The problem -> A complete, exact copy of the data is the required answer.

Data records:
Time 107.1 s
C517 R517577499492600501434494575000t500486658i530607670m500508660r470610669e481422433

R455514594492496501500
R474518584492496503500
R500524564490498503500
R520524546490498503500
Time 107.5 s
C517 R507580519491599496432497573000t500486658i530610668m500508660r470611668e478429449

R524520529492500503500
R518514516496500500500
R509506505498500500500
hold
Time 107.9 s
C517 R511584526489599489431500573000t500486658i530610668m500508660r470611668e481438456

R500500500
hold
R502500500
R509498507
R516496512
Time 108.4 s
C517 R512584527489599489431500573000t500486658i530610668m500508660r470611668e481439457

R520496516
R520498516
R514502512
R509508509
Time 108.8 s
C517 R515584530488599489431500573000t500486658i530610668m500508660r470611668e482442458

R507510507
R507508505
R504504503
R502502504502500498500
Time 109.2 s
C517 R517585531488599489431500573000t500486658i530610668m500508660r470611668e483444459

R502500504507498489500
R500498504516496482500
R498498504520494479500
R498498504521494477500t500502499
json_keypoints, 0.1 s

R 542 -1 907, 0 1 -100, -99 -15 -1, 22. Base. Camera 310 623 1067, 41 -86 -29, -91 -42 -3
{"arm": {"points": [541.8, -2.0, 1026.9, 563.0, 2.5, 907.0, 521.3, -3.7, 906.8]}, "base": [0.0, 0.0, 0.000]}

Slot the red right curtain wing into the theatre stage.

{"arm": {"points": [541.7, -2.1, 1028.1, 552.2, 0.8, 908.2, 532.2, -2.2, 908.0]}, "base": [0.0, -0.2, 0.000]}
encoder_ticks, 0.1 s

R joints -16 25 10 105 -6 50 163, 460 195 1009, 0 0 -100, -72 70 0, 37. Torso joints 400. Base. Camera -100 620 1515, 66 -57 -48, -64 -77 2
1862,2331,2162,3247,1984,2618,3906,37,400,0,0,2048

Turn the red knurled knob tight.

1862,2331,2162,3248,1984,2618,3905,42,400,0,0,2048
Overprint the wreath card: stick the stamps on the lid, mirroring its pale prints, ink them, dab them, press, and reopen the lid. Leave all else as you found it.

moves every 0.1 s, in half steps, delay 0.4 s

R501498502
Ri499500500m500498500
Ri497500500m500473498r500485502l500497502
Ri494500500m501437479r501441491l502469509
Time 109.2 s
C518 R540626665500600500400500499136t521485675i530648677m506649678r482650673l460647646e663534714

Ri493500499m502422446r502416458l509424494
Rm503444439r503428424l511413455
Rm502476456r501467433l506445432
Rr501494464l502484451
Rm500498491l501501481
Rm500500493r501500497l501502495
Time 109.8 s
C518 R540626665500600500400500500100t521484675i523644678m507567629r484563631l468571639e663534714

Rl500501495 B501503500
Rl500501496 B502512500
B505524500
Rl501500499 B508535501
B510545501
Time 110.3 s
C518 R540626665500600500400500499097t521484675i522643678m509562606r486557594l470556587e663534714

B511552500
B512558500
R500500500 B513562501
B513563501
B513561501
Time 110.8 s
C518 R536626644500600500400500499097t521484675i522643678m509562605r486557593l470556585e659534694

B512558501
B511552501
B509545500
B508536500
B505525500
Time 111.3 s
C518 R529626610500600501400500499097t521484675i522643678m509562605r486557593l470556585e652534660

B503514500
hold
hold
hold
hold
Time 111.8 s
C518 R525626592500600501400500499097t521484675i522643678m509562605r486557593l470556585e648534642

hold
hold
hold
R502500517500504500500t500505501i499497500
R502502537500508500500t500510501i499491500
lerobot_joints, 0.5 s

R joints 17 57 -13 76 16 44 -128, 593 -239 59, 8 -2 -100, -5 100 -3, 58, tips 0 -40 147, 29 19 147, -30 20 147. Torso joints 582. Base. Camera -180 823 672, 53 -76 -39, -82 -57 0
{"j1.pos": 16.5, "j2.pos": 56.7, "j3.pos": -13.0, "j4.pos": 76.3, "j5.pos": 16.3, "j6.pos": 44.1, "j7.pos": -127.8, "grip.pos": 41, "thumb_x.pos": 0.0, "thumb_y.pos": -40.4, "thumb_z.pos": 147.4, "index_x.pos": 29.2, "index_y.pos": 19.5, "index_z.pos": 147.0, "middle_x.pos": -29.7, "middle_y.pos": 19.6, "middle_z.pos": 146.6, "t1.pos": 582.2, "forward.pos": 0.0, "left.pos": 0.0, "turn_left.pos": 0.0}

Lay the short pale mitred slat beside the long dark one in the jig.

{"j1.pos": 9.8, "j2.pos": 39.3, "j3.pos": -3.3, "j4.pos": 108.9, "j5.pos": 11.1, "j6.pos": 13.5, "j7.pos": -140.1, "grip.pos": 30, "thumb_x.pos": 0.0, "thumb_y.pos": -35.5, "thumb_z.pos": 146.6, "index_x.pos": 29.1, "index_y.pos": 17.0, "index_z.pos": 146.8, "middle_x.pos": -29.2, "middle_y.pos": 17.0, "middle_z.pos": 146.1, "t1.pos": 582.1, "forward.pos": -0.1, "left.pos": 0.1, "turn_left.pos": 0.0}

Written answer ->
Time 107.1 s
C517 R517577499492600501434494575000t500486658i530607670m500508660r470610669e481422433

R455514594492496501500
R474518584492496503500
R500524564490498503500
R520524546490498503500
Time 107.5 s
C517 R507580519491599496432497573000t500486658i530610668m500508660r470611668e478429449

R524520529492500503500
R518514516496500500500
R509506505498500500500
hold
Time 107.9 s
C517 R511584526489599489431500573000t500486658i530610668m500508660r470611668e481438456

R500500500
hold
R502500500
R509498507
R516496512
Time 108.4 s
C517 R512584527489599489431500573000t500486658i530610668m500508660r470611668e481439457

R520496516
R520498516
R514502512
R509508509
Time 108.8 s
C517 R515584530488599489431500573000t500486658i530610668m500508660r470611668e482442458

R507510507
R507508505
R504504503
R502502504502500498500
Time 109.2 s
C517 R517585531488599489431500573000t500486658i530610668m500508660r470611668e483444459

R502500504507498489500
R500498504516496482500
R498498504520494479500
R498498504521494477500t500502499
json_keypoints, 0.1 s

R 542 -1 907, 0 1 -100, -99 -15 -1, 22. Base. Camera 310 623 1067, 41 -86 -29, -91 -42 -3
{"arm": {"points": [541.8, -2.0, 1026.9, 563.0, 2.5, 907.0, 521.3, -3.7, 906.8]}, "base": [0.0, 0.0, 0.000]}

Slot the red right curtain wing into the theatre stage.

{"arm": {"points": [541.7, -2.1, 1028.1, 552.2, 0.8, 908.2, 532.2, -2.2, 908.0]}, "base": [0.0, -0.2, 0.000]}
encoder_ticks, 0.1 s

R joints -16 25 10 105 -6 50 163, 460 195 1009, 0 0 -100, -72 70 0, 37. Torso joints 400. Base. Camera -100 620 1515, 66 -57 -48, -64 -77 2
1862,2331,2162,3247,1984,2618,3906,37,400,0,0,2048

Turn the red knurled knob tight.

1862,2331,2162,3248,1984,2618,3905,42,400,0,0,2048
Overprint the wreath card: stick the stamps on the lid, mirroring its pale prints, ink them, dab them, press, and reopen the lid. Leave all else as you found it.

moves every 0.1 s, in half steps, delay 0.4 s

R501498502
Ri499500500m500498500
Ri497500500m500473498r500485502l500497502
Ri494500500m501437479r501441491l502469509
Time 109.2 s
C518 R540626665500600500400500499136t521485675i530648677m506649678r482650673l460647646e663534714

Ri493500499m502422446r502416458l509424494
Rm503444439r503428424l511413455
Rm502476456r501467433l506445432
Rr501494464l502484451
Rm500498491l501501481
Rm500500493r501500497l501502495
Time 109.8 s
C518 R540626665500600500400500500100t521484675i523644678m507567629r484563631l468571639e663534714

Rl500501495 B501503500
Rl500501496 B502512500
B505524500
Rl501500499 B508535501
B510545501
Time 110.3 s
C518 R540626665500600500400500499097t521484675i522643678m509562606r486557594l470556587e663534714

B511552500
B512558500
R500500500 B513562501
B513563501
B513561501
Time 110.8 s
C518 R536626644500600500400500499097t521484675i522643678m509562605r486557593l470556585e659534694

B512558501
B511552501
B509545500
B508536500
B505525500
Time 111.3 s
C518 R529626610500600501400500499097t521484675i522643678m509562605r486557593l470556585e652534660

B503514500
hold
hold
hold
hold
Time 111.8 s
C518 R525626592500600501400500499097t521484675i522643678m509562605r486557593l470556585e648534642

hold
hold
hold
R502500517500504500500t500505501i499497500
R502502537500508500500t500510501i499491500
lerobot_joints, 0.5 s

R joints 17 57 -13 76 16 44 -128, 593 -239 59, 8 -2 -100, -5 100 -3, 58, tips 0 -40 147, 29 19 147, -30 20 147. Torso joints 582. Base. Camera -180 823 672, 53 -76 -39, -82 -57 0
{"j1.pos": 16.5, "j2.pos": 56.7, "j3.pos": -13.0, "j4.pos": 76.3, "j5.pos": 16.3, "j6.pos": 44.1, "j7.pos": -127.8, "grip.pos": 41, "thumb_x.pos": 0.0, "thumb_y.pos": -40.4, "thumb_z.pos": 147.4, "index_x.pos": 29.2, "index_y.pos": 19.5, "index_z.pos": 147.0, "middle_x.pos": -29.7, "middle_y.pos": 19.6, "middle_z.pos": 146.6, "t1.pos": 582.2, "forward.pos": 0.0, "left.pos": 0.0, "turn_left.pos": 0.0}

Lay the short pale mitred slat beside the long dark one in the jig.

{"j1.pos": 9.8, "j2.pos": 39.3, "j3.pos": -3.3, "j4.pos": 108.9, "j5.pos": 11.1, "j6.pos": 13.5, "j7.pos": -140.1, "grip.pos": 30, "thumb_x.pos": 0.0, "thumb_y.pos": -35.5, "thumb_z.pos": 146.6, "index_x.pos": 29.1, "index_y.pos": 17.0, "index_z.pos": 146.8, "middle_x.pos": -29.2, "middle_y.pos": 17.0, "middle_z.pos": 146.1, "t1.pos": 582.1, "forward.pos": -0.1, "left.pos": 0.1, "turn_left.pos": 0.0}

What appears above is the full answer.